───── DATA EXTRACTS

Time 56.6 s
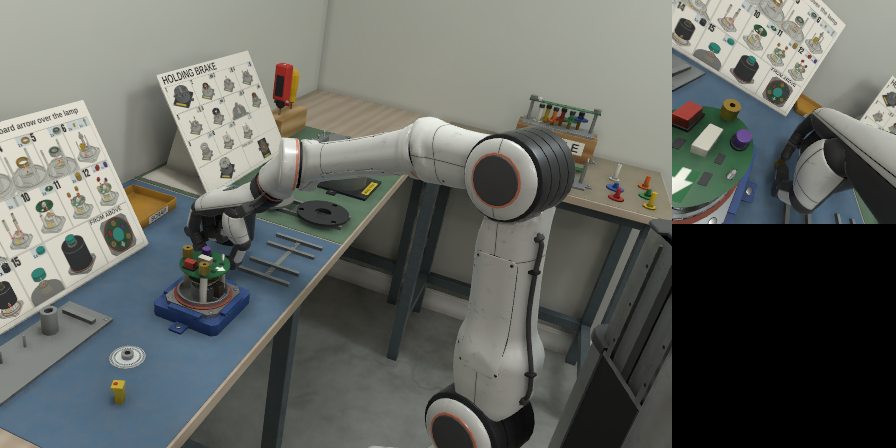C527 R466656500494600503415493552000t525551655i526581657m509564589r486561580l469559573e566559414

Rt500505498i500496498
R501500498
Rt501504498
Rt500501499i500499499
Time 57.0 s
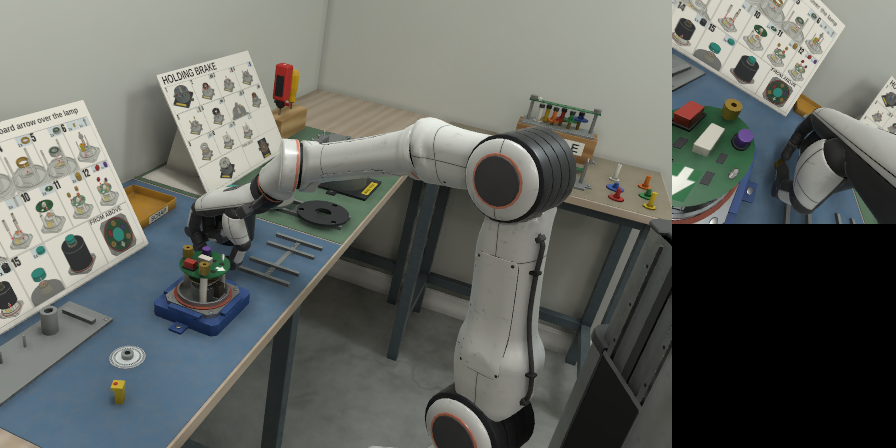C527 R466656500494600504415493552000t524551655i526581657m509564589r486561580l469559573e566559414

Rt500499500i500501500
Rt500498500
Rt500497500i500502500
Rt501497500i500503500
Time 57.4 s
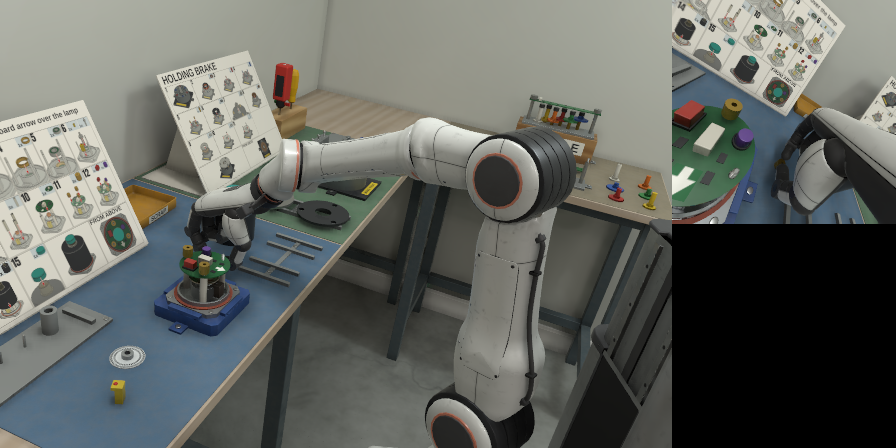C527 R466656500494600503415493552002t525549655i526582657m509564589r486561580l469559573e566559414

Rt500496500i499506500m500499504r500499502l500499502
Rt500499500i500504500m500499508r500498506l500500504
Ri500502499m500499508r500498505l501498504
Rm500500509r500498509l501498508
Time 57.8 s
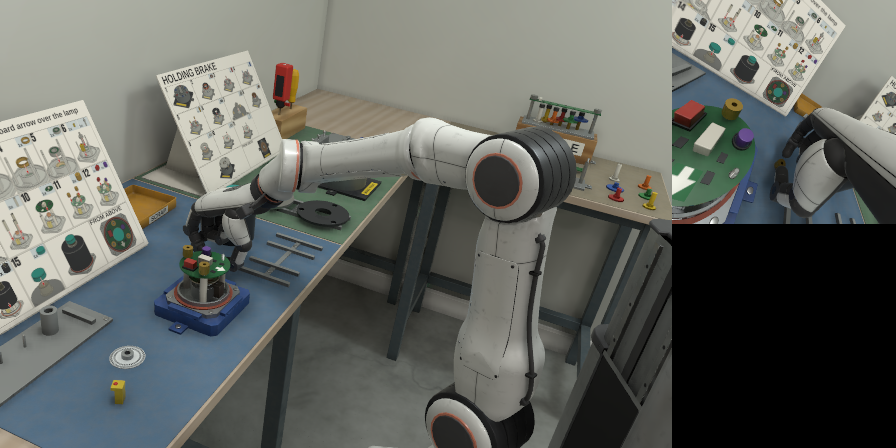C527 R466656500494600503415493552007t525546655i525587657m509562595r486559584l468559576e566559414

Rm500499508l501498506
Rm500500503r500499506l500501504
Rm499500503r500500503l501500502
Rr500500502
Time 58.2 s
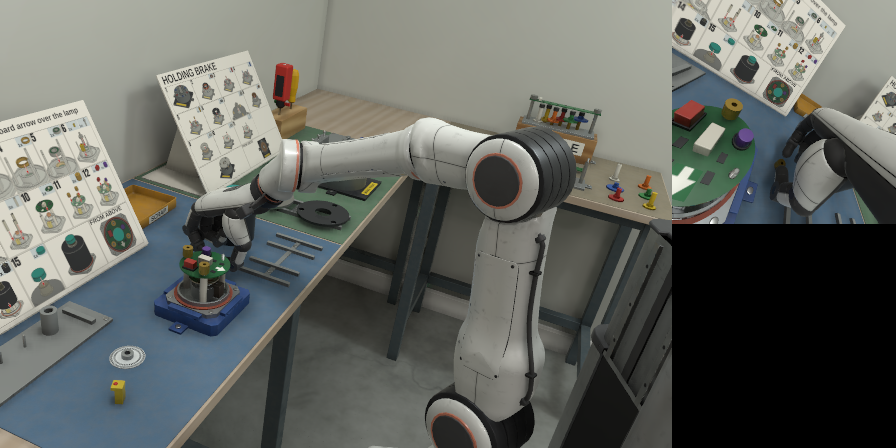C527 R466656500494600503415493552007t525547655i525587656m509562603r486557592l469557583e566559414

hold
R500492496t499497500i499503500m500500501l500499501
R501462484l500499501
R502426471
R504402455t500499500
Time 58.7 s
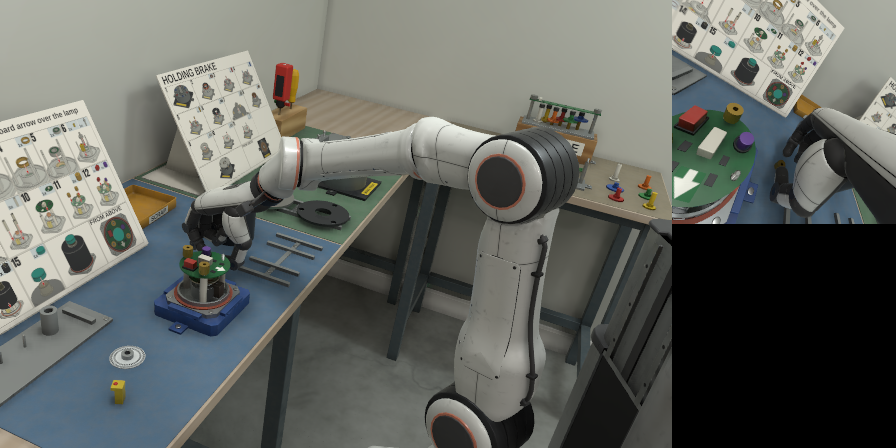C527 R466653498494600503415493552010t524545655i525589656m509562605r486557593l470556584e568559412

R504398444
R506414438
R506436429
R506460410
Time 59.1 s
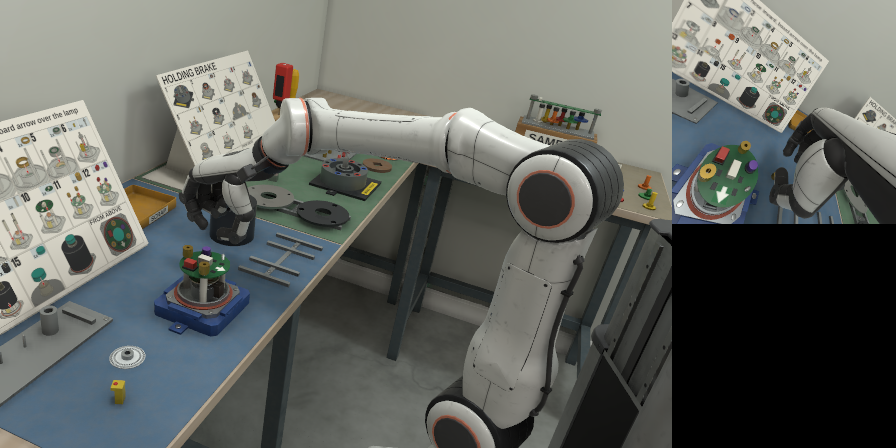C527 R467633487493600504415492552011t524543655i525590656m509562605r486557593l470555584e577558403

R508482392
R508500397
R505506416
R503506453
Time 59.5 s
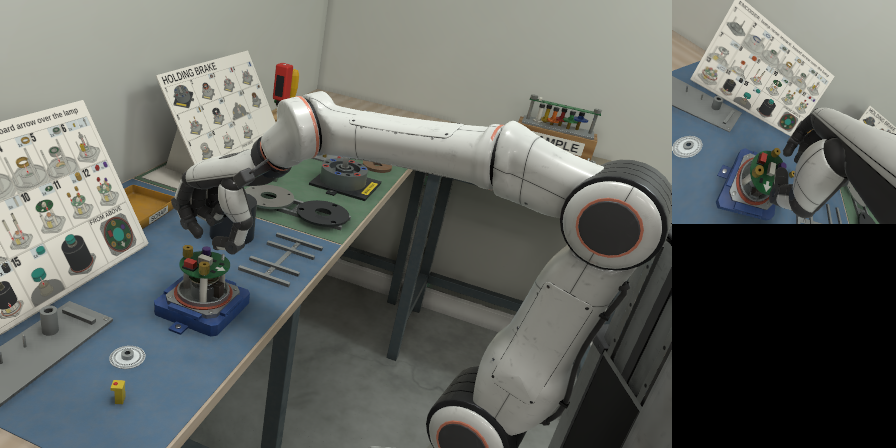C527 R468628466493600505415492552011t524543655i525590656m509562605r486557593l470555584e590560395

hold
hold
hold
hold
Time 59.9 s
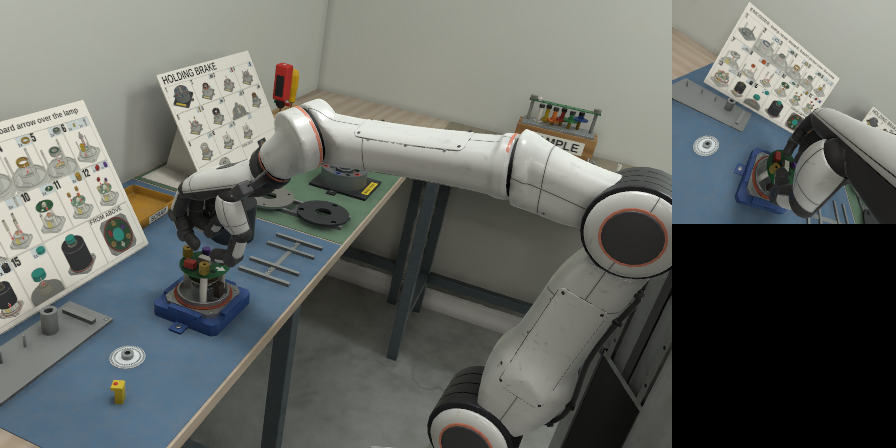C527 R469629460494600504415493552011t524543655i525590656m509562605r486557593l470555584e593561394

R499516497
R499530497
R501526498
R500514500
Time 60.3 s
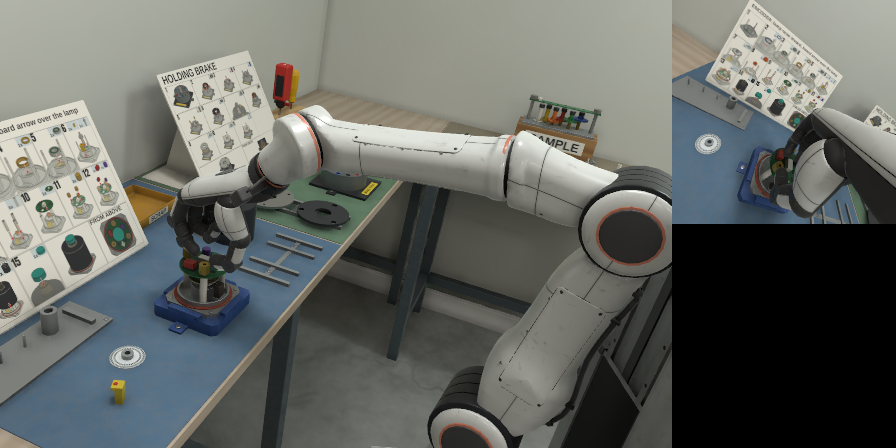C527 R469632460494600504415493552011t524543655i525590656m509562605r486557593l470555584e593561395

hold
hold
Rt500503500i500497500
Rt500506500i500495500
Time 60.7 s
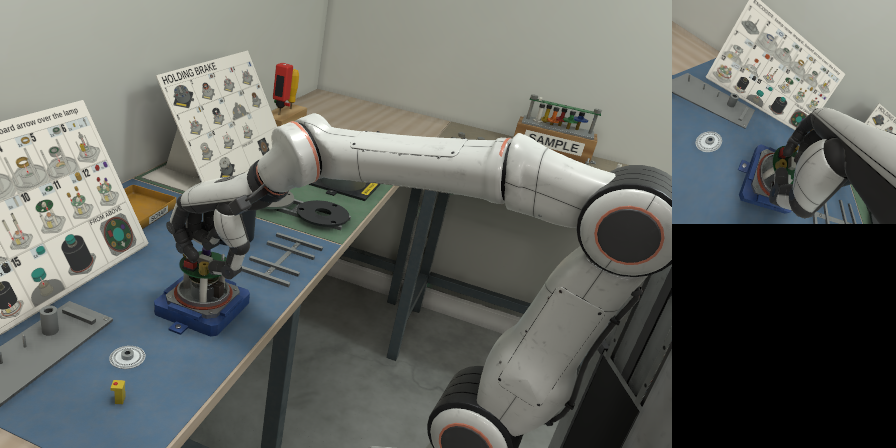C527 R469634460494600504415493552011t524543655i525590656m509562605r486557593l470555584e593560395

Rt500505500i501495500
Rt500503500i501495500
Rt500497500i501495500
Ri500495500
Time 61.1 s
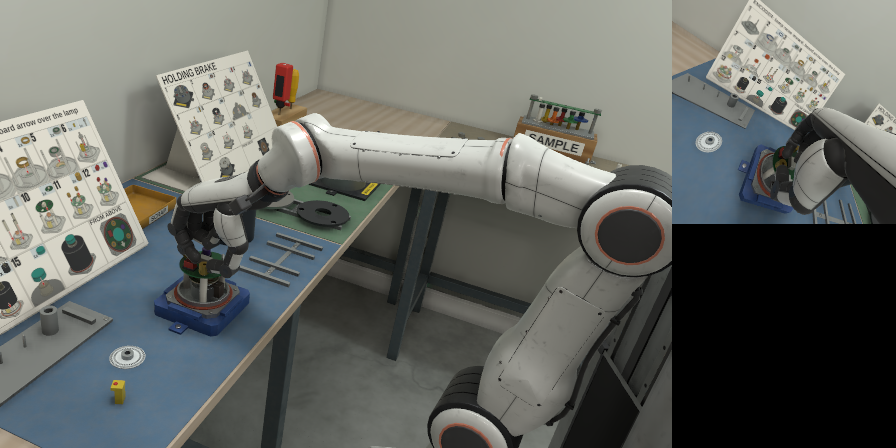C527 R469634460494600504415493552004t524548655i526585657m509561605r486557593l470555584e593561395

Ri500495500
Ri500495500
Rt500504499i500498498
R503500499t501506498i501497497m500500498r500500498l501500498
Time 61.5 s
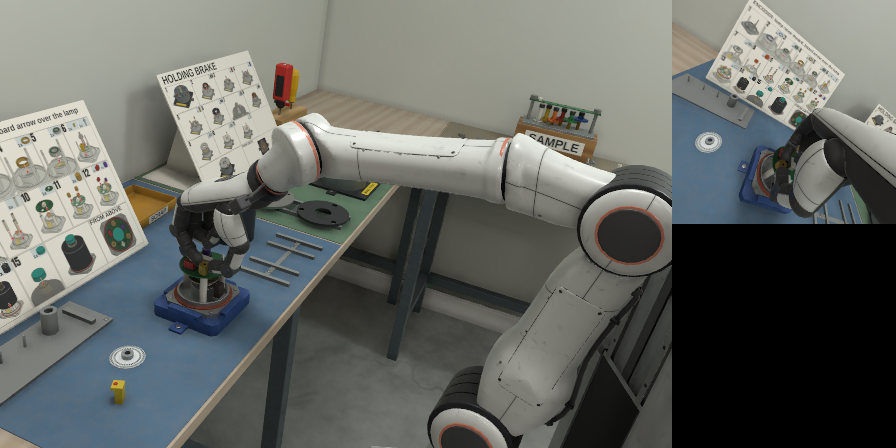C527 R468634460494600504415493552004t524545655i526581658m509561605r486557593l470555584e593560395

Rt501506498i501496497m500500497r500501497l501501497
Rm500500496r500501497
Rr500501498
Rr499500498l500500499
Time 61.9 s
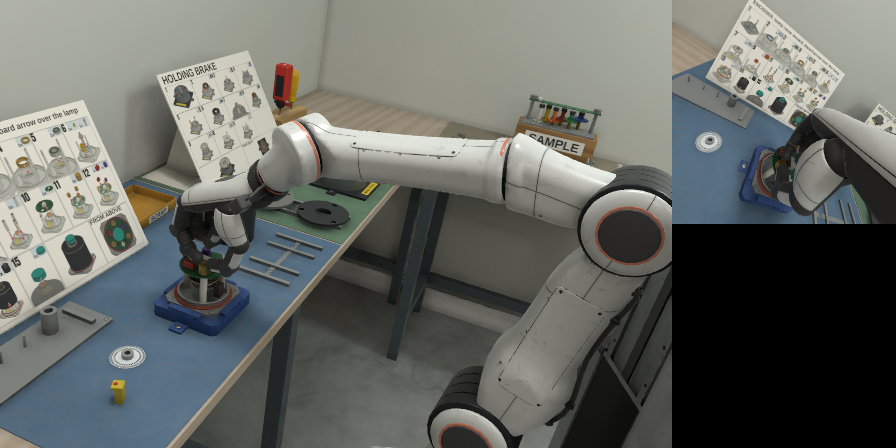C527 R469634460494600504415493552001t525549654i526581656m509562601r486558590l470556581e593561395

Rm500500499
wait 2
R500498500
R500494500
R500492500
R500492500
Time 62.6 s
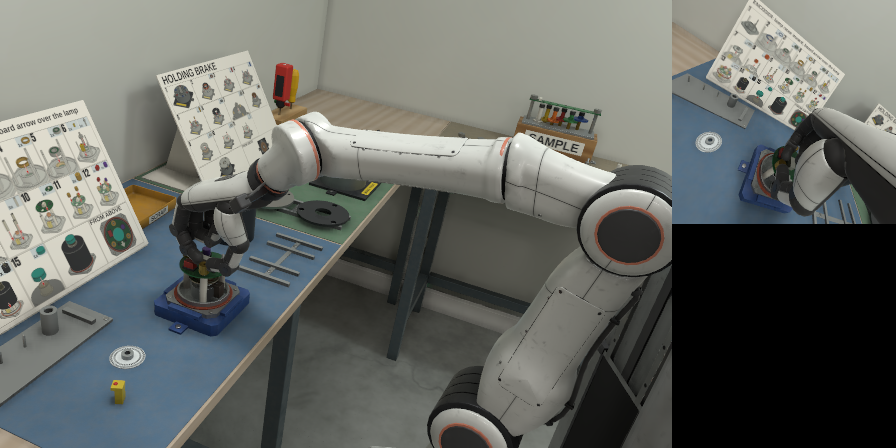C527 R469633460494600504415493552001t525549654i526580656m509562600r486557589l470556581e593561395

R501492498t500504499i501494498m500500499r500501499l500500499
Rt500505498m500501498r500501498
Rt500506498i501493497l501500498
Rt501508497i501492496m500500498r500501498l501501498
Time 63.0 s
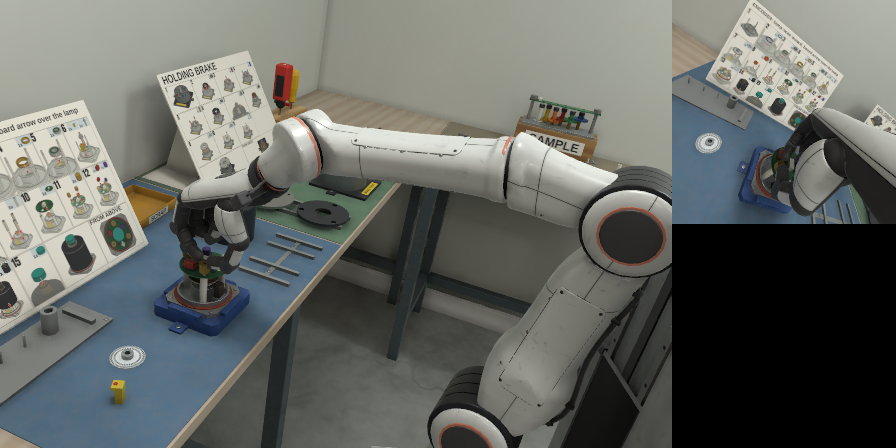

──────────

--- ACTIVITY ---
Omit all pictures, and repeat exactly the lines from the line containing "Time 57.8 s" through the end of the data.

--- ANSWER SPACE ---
Time 57.8 s
C527 R466656500494600503415493552007t525546655i525587657m509562595r486559584l468559576e566559414

Rm500499508l501498506
Rm500500503r500499506l500501504
Rm499500503r500500503l501500502
Rr500500502
Time 58.2 s
C527 R466656500494600503415493552007t525547655i525587656m509562603r486557592l469557583e566559414

hold
R500492496t499497500i499503500m500500501l500499501
R501462484l500499501
R502426471
R504402455t500499500
Time 58.7 s
C527 R466653498494600503415493552010t524545655i525589656m509562605r486557593l470556584e568559412

R504398444
R506414438
R506436429
R506460410
Time 59.1 s
C527 R467633487493600504415492552011t524543655i525590656m509562605r486557593l470555584e577558403

R508482392
R508500397
R505506416
R503506453
Time 59.5 s
C527 R468628466493600505415492552011t524543655i525590656m509562605r486557593l470555584e590560395

hold
hold
hold
hold
Time 59.9 s
C527 R469629460494600504415493552011t524543655i525590656m509562605r486557593l470555584e593561394

R499516497
R499530497
R501526498
R500514500
Time 60.3 s
C527 R469632460494600504415493552011t524543655i525590656m509562605r486557593l470555584e593561395

hold
hold
Rt500503500i500497500
Rt500506500i500495500
Time 60.7 s
C527 R469634460494600504415493552011t524543655i525590656m509562605r486557593l470555584e593560395

Rt500505500i501495500
Rt500503500i501495500
Rt500497500i501495500
Ri500495500
Time 61.1 s
C527 R469634460494600504415493552004t524548655i526585657m509561605r486557593l470555584e593561395

Ri500495500
Ri500495500
Rt500504499i500498498
R503500499t501506498i501497497m500500498r500500498l501500498
Time 61.5 s
C527 R468634460494600504415493552004t524545655i526581658m509561605r486557593l470555584e593560395

Rt501506498i501496497m500500497r500501497l501501497
Rm500500496r500501497
Rr500501498
Rr499500498l500500499
Time 61.9 s
C527 R469634460494600504415493552001t525549654i526581656m509562601r486558590l470556581e593561395

Rm500500499
wait 2
R500498500
R500494500
R500492500
R500492500
Time 62.6 s
C527 R469633460494600504415493552001t525549654i526580656m509562600r486557589l470556581e593561395

R501492498t500504499i501494498m500500499r500501499l500500499
Rt500505498m500501498r500501498
Rt500506498i501493497l501500498
Rt501508497i501492496m500500498r500501498l501501498
Time 63.0 s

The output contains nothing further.